POSITION SUMMARY
The Director of Care Management, Utilization Management, and Appeals role involves overseeing and enhancing our care management programs, utilization management processes, and appeals operations. The ideal candidate will bring a strategic vision and leadership to ensure high-quality, cost-effective care and compliance with regulatory requirements.
ESSENTIAL FUNCTIONS AND RESPONSIBILITIES
Leadership and Strategy:
- Develop and implement strategic plans for care management, utilization management, and appeals programs.
- Lead and mentor a team of professionals in these areas, fostering a culture of excellence and continuous improvement.
- Collaborate with senior leadership to align departmental goals with the organizationοΏ½s overall mission and objectives.
- Under the oversight of the CMO, manages budget for programs as well as care model
Care Management:
- Oversee the development and execution of care management programs to enhance member outcomes and satisfaction and reduce total costs of care.
- Ensure that effective care management is integrated into CHOs population health strategy
- Monitor and evaluate care management performance metrics and implement strategies for improvement.
Utilization Management:
- Manage utilization review processes to ensure appropriate use of resources and adherence to clinical guidelines.
- Develop policies and procedures for utilization management that comply with regulatory standards and payer requirements.

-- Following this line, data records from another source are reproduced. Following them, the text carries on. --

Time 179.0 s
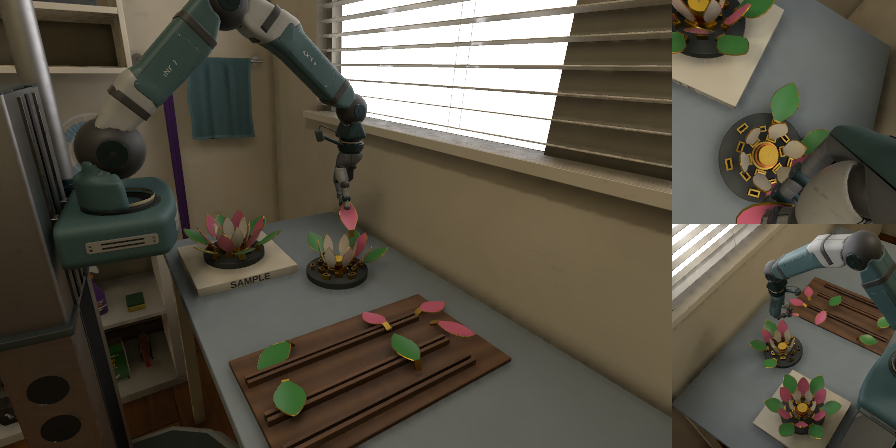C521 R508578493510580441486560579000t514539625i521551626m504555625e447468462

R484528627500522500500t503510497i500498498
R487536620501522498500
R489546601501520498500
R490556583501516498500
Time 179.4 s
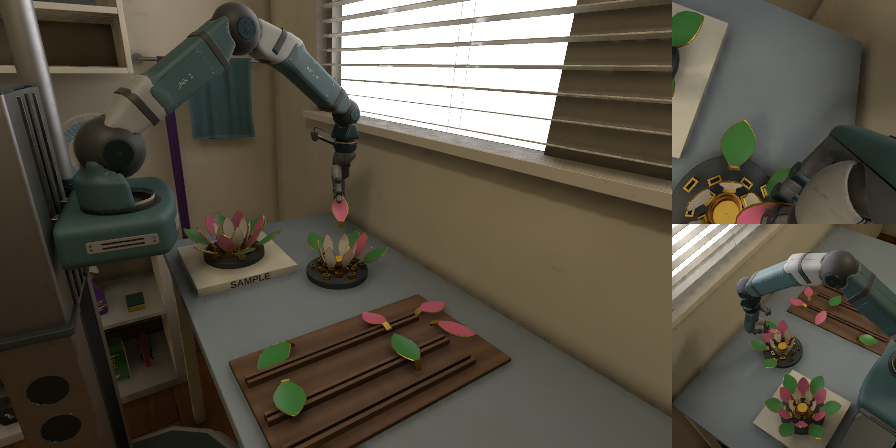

- Analyze utilization data to identify trends and opportunities for cost savings and quality improvement.
Appeals Management:
- Oversight of the appeals process to ensure timely and accurate handling of denials and appeals.

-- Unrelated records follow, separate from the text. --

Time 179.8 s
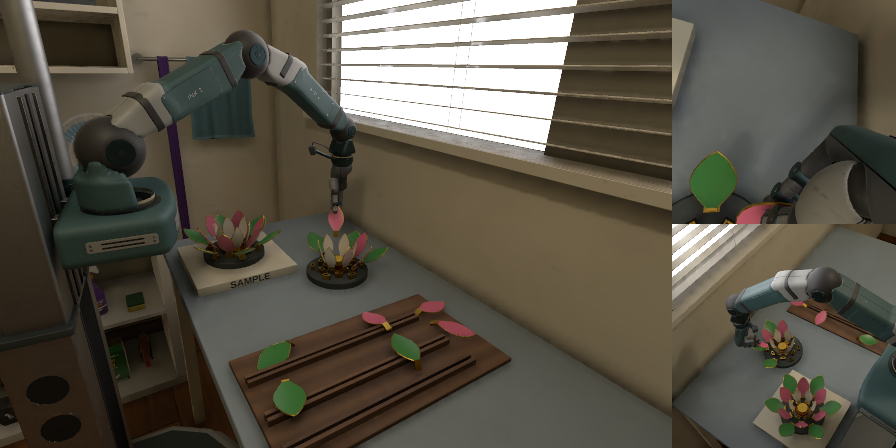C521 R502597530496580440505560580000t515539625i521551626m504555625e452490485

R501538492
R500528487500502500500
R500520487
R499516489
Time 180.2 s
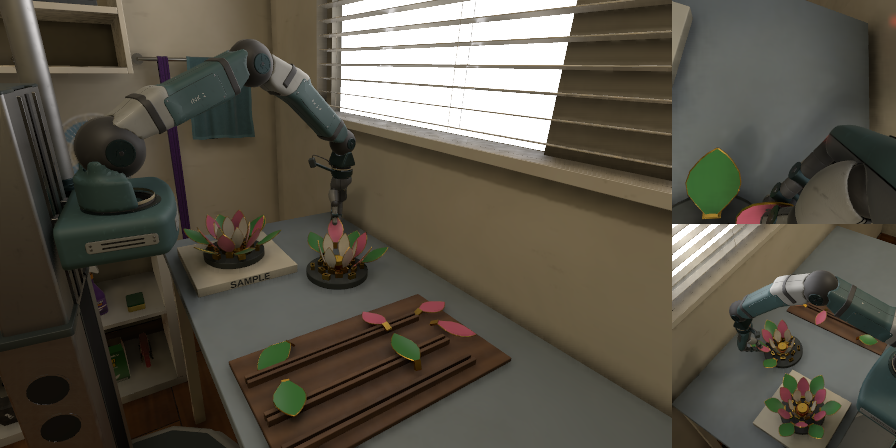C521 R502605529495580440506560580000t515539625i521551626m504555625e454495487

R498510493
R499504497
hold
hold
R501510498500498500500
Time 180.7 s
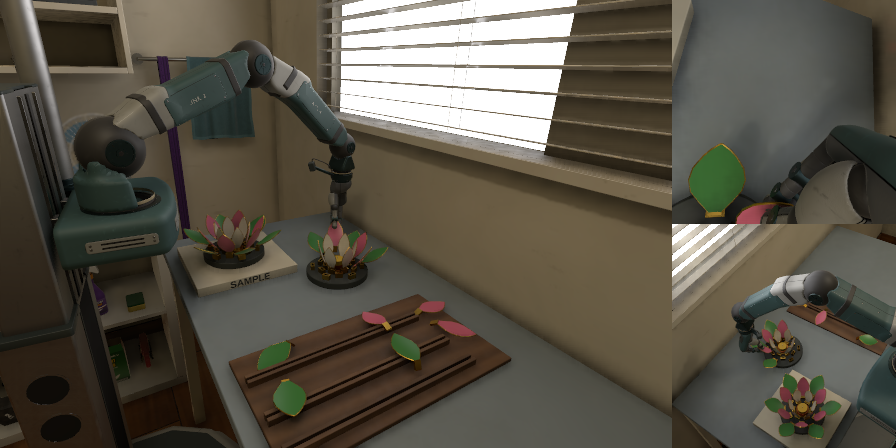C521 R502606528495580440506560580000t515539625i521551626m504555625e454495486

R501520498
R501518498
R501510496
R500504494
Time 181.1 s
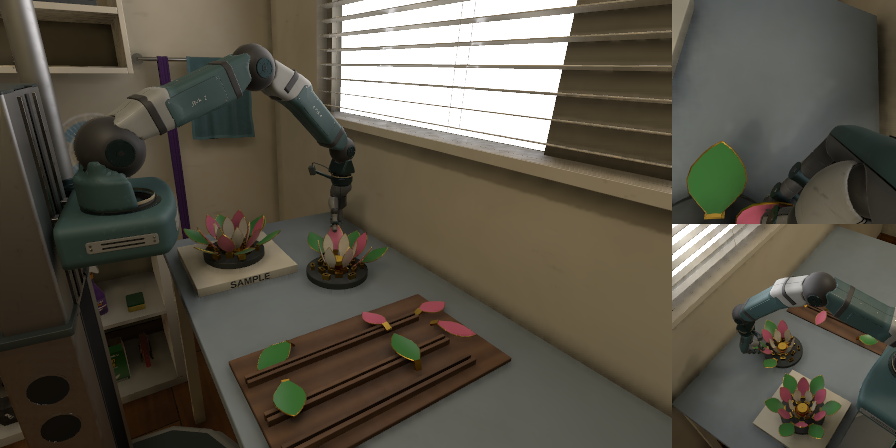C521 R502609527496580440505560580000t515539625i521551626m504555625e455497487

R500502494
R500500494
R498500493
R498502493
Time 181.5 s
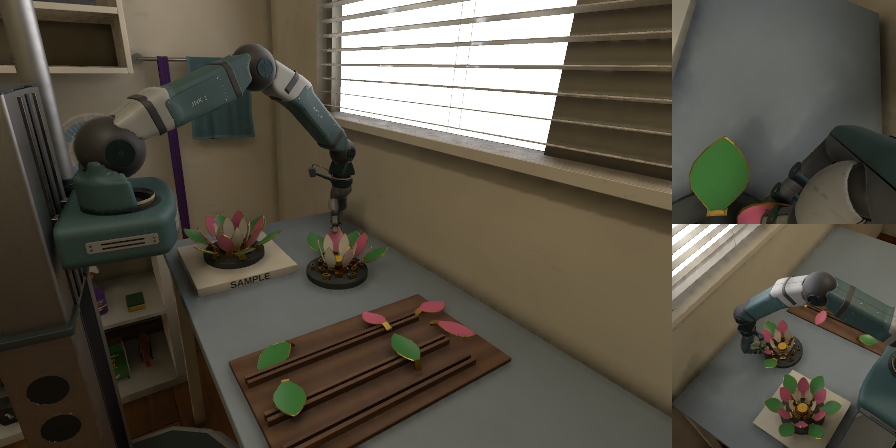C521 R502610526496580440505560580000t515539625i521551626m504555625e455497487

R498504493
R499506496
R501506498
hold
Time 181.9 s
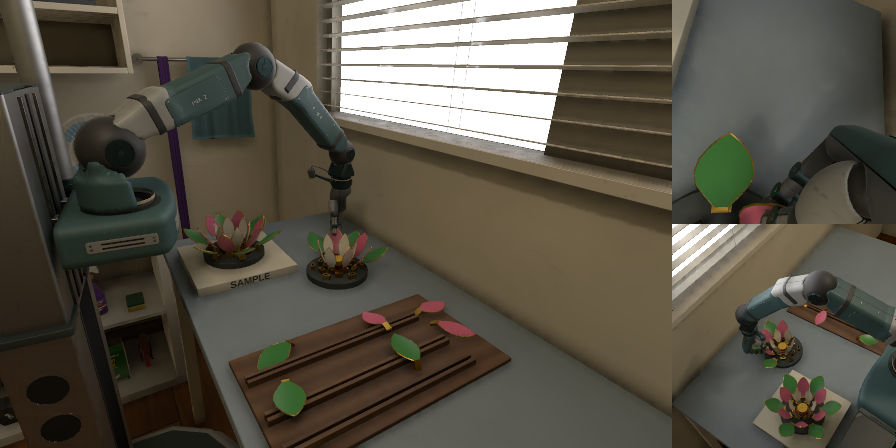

- Develop and maintain policies and procedures for appeals management, ensuring compliance with regulatory and contractual requirements.

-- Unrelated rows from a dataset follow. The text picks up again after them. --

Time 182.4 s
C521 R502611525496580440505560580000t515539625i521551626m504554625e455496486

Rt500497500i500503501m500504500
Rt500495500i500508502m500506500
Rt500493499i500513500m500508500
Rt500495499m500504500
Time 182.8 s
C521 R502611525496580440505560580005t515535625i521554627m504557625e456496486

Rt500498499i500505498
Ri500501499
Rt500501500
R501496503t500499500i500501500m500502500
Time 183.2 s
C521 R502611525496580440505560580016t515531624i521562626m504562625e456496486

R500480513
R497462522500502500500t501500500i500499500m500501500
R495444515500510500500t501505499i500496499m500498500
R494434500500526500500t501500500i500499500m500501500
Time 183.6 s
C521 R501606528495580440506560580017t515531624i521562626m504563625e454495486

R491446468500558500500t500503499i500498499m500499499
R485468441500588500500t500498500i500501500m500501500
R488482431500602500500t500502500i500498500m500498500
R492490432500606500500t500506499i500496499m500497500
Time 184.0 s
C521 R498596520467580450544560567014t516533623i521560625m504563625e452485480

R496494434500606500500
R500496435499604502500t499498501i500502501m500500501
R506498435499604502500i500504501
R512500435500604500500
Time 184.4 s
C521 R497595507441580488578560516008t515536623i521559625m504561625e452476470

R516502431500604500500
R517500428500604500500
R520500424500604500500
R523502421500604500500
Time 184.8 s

- Collaborate with clinical and operational teams to resolve complex cases and improve the appeals process.
- Oversight of Appeals Vendor contracts.
Quality and Compliance:
- Ensure all programs comply with federal, state, and local regulations, as well as accreditation standards.
- Implement quality improvement initiatives to enhance the effectiveness and efficiency of care management, utilization management, and appeals processes.
- Stay abreast of industry trends and best practices to maintain a competitive edge.
Collaboration and Communication:
- Work closely with internal and external stakeholders, including healthcare providers, payers, and regulatory agencies, to optimize care delivery and resource utilization.
- Foster strong communication and collaboration among multidisciplinary teams to support integrated care management and utilization management efforts.
JOB SPECIFIC KEY COMPETENCIES (KSAs)
- Ability to adapt and be nimble to effectively problem-solve complex, multifaceted, and/or emotionally charged situations.
- Advanced Skills in Microsoft Products and adaptability to electronic documentation system.
- Excellent communication, writing, analytical and problem-solving skills.
DIVERSITY, EQUITY, AND INCLUSION STATEMENT
Community Health Options is committed to fostering, cultivating, and preserving a culture of diversity, equity, and inclusion (DEI). Our human capital is the single most valuable asset we have. The collective sum of individual differences, life experiences, knowledge, inventiveness, innovation, self-expression, unique capabilities, and talent our employees invest in their work represents a significant part of not only our culture, but our reputation and achievement as well. Community Health Options DEI initiatives are applicable, but not limited to, our practices and policies on recruitment and selection; compensation and benefits; professional development, and training; promotions; transfers; social and recreational programs, and the ongoing development of a work environment built upon the premise of DEI, which encourages and enforces:
- Respectful, open communication and cooperation between all employees.
- Teamwork and participation, encouraging the representation of all groups and employee perspectives.
- Balanced approach to work culture through flexible schedules to accommodate varying needs of our people.
- Employer and employee contributions to the communities we serve to promote a greater understanding and respect for each other.
QUALIFICATIONS AND CORE REQUIREMENTS
- Bachelor's Degree in related health field, preferred.
- Active and unrestricted Maine (or contract state) clinical license.
- Minimum of 2-3 years of Health Plan Medical Management (Utilization Management and Appeals) experience.
- Leadership experience with working knowledge of human resource principles that promote a positive working environment and adherence to applicable regulatory requirements.